A common interpretation of what has happened is shared by the Old Left and the New Right. The left-wing version looks back, either in sorrow or in anger, on a betrayal of the socialist project. For example, it sees Labour’s readiness to bow to market forces, or Blair’s stated refusal to dismantle all of the structural reforms of the Thatcher era, simply as a capitulation by the Left. And the right-wing version, of course, largely agrees with this. Theirs is a glib triumphalism, celebrating a victory for capitalism that was inevitable in the long run, but gratifyingly sweeping and sudden in its realisation. The new Conservative dilemma, indeed, is about how far it is safe to gloat over the defunct corpse of socialism while simultaneously demonising New Labour as an unregenerate and, above all, unslain wolf in sheep’s clothing. But that is a mere tactical twist in British party political propaganda. The more serious issue, which has both historical and ideological implications, is whether socialism is to be seen in these all-or-nothing terms: either as a noble millenarian project for replacing capitalism with a qualitatively different social and economic order, or else as the light that failed.

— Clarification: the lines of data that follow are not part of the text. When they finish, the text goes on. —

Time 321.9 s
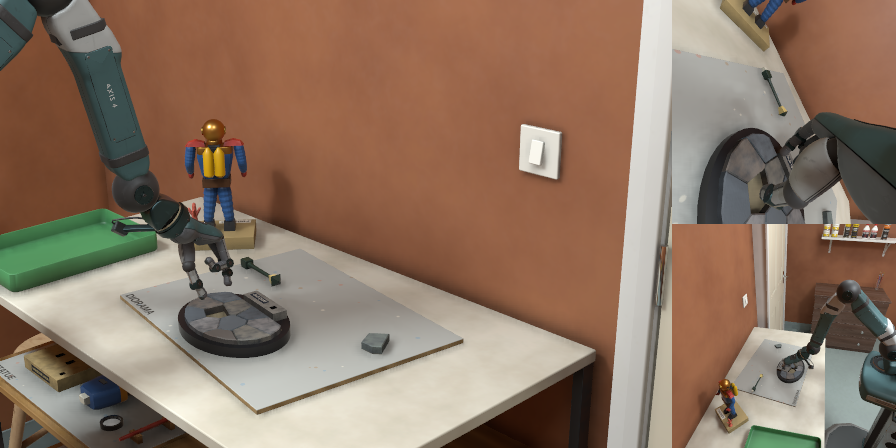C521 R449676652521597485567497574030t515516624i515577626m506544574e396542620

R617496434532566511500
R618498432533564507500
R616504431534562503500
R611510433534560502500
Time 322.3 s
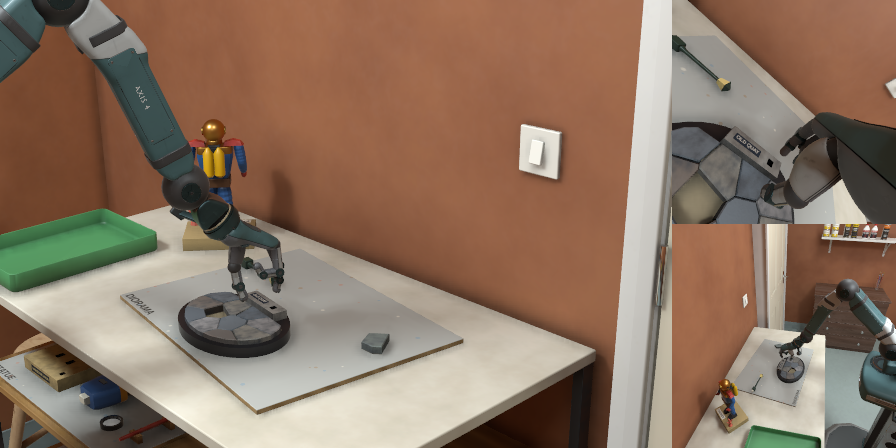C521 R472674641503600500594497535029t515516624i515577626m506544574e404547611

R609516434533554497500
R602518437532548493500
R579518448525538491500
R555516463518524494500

The achievement of Donald Sassoon’s One Hundred Years of Socialism is to offer a full and convincing resolution of this problem. Sassoon’s approach is catholic. He does not adopt a restrictive definition of socialism but looks at each European country’s main socialist parties, whether social-democratic or Communist in orientation. Thus the Communist Parties in Italy and France, with their historically broad following, receive as much attention as the Labour Party in Britain or the SPD in Germany. In making sense of the history of socialism in its diverse national contexts, Sassoon’s is an effort of historical imagination of a mind-stretching kind. His determination to supply an appropriate interpretive context makes his book even wider in scope than it appears at first sight. As he puts it himself: ‘I realised, halfway through my work, that I was writing the history of Western Europe from the perspective of the history of the Western European Left.’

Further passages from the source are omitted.